Julia Timoschenko – eine rechtskräftig verurteilte Straftäterin?

Man kann sich nur wundern, wenn man liest, was manche geschichtslosen oder geschichtsvergessenen Menschen – sogenannte User – unter dem Deckmantel der Anonymität für einen Quark verzapfen (in diesem Fall auch noch auf der Seite der Tagesschau).

Sehen wir uns einmal zwei dieser User genauer an, die sich die schönen Namen fairfax bzw. blackteckel gegeben haben. Hören wir zuerst, was fairfax sagt (im Wortlaut):

Eine Wahl ist undemokratisch ein eine verurteilte Straftäterin die ihre Haftstrafe absitzt nicht an der Wahl teilnehmen kann? Ok wenn man in Deutschland oder sonst irgendwo Europa extra zur Wahl wieder freigelassen wird, würden sich wohl alle Knackies aufstellen lassen.

Man sieht, hier ist ein lustiger Mensch am Werke. Für ihn ist Frau Timoschenko ein Knacki wie ein beliebiger deutscher Autodieb.

Und blackteckel? Er hat bis in die Wortwahl hinein einen ganz ähnlichen Humor:

Die OSZE beklagt, dass eine rechtskräftig verurteilte Straftäterin, gegen die auch in anderer Hinsicht ermittelt wird, nicht zur Wahl antreten durfte.  Laßt sie klagen, die Bevölkerung in der Ukraine weiß besser, wen sie für fähig erachtet, das zweigeteilte Land zu regieren.

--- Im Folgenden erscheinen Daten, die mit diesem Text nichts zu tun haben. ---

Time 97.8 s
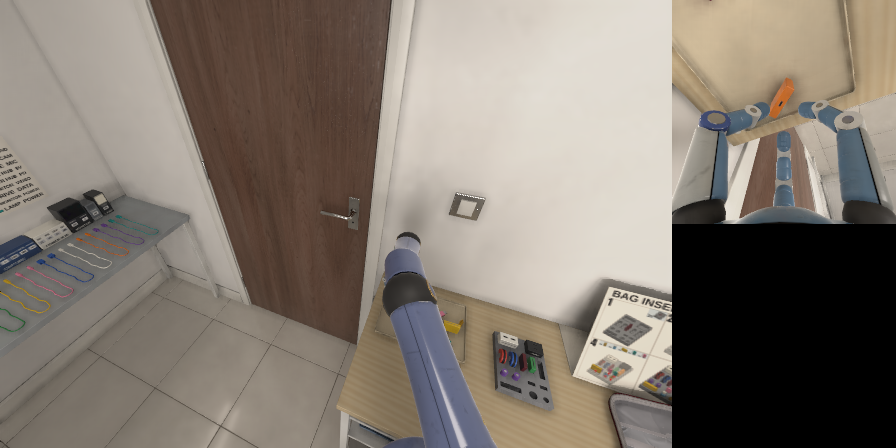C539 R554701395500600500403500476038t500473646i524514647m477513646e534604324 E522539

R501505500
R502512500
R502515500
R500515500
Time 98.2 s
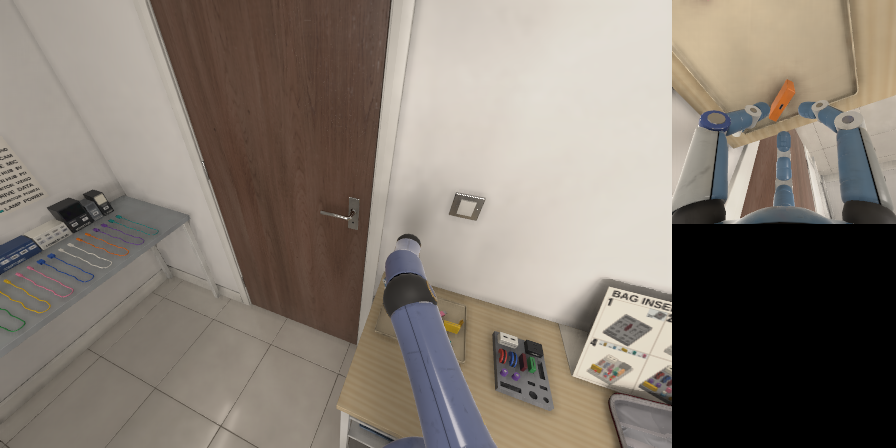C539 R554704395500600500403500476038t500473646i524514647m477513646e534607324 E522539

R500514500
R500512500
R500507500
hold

So, jetzt will ich diesen beiden Helden der anonymen Netzdemokratie mal etwas sagen. Ihr lebt in einem Land, in dem ihr ungestraft jede Dummheit sagen könnt, die euch in den Sinn kommt. Aber ihr redet über ein Land, in dem ein autoritärer Herrscher Justiz, Presse und Wirtschaft praktisch wie sein Eigentum behandelt. Für eine lustige Bemerkung würdet ihr da schnell selbst zum „Knacki“ werden.

Und Julia Timoschenko ist eine „rechtskräftig verurteilte Straftäterin“? Die Männer des 20. Juli (falls ihr überhaupt wißt, wer das war) sind alle rechtskräftig verurteilt worden. Alle Urteile von Freislers Volksgerichtshof waren rechtskräftig. Rechtskräftig waren die Urteile der DDR-Gerichte, mit denen jeder Widerstand im Keim erstickt wurde – bis hin zu Hinrichtungen durch Genickschuß. Auch die chinesischen Schandurteile gegen Künstler, Blogger, Schriftsteller sind „rechtskräftige Urteile“.

Niemand, der in einem Land wie der Ukraine mit ihren korrupten Strukturen aufwächst, kommt unbeschadet davon, auch Julia Timoschenko nicht. Aber darum geht es hier nicht. Es geht darum, daß sich ein autoritärer Herrscher, der sich – die F.A.Z. hat es vor einiger Zeit minutiös beschrieben – schon in seiner Jugend im kriminellen Milieu bewegt hat, planmäßig und geschickt das Land untertan macht, um sich und die Seinen zu bereichern.

Wenn die führenden Köpfe der Opposition unter fadenscheinigen Gründen ins Gefängnis geworfen werden, kann es keine freien Wahlen geben. Wenn die Richter zu Marionetten des Herrschers werden (das war im Prozeß gegen Timoschenko deutlich genug), dann haben wir es nicht mehr mit einem Rechtsstaat zu tun. Da wo es willkürliche Verhaftungen gibt und Folter und Mißhandlungen in den Gefängnissen, kann niemand von „rechtskräftigen Urteilen“ sprechen, der einigermaßen bei Verstand ist.

Gegen die „Straftäterin“ Timoschenko, schreibt blackteckel, werde auch „in anderer Hinsicht ermittelt“. Natürlich! Solange sie noch am Leben und schon allein dadurch eine Gefahr für den allmächtigen Herrscher ist, werden immer neue Anklagen gegen sie nachgeschoben werden. Sie soll buchstäblich im Gefängnis verrecken.

Aber auch wenn ich schon etwas älter bin, möchte ich auf jeden Fall noch erleben, daß der feine Herr Janukowitsch in genau die Zelle gesteckt wird, in der jetzt Julia Timoschenko sitzt.